Kimmel and Cooksey recommend, based on their study, that “consumers should be given a choice between reusable bags and lightweight plastic bags and that the use of paper bags should be discouraged.”

“Much more attention,” they write, “should be focused on educating consumers to make an informed choice of which bags to use by providing them facts—facts about reusable bag use, facts about proper recycling or disposal of lightweight plastic bags, facts about the potential environmental impacts of their choices—based on sound scientific evidence.”

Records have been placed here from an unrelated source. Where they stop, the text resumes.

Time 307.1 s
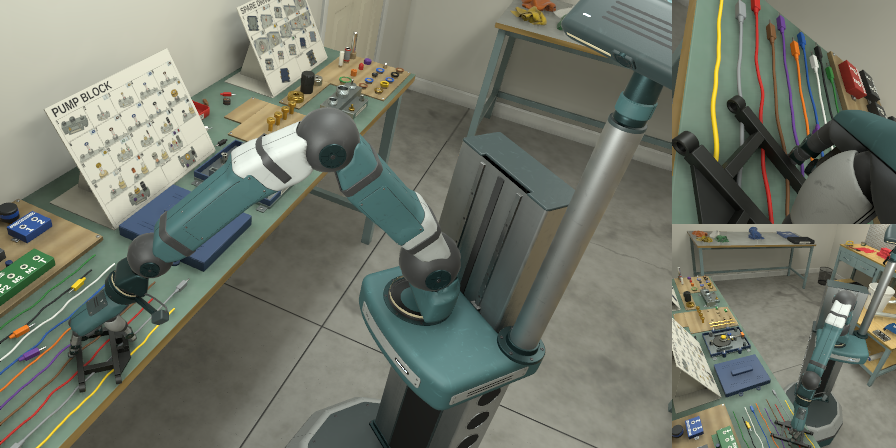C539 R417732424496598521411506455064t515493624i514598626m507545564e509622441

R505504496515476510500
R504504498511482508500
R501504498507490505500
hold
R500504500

Angela Fraser is an associate professor in Food, Nutrition, and Packaging Sciences and is principal investigator for Clemson’s $2.5 million portion of the U.S. Department of Agriculture’s $25 million NoroCORE project. Xiuping Jiang is a professor in the Department of Biological Sciences. Kay Cooksey is the Cryovac Endowed Chair, and Julie Northcutt and Paul Dawson are professors in the Department of Food, Nutrition, and Packaging Sciences. Bob Kimmel is an associate professor of packaging science and the director of Clemson’s Center for Flexible Packaging. All are in the College of Agriculture, Forestry, and Life Sciences. Anna Simon is a freelance writer based near Pendleton, South Carolina.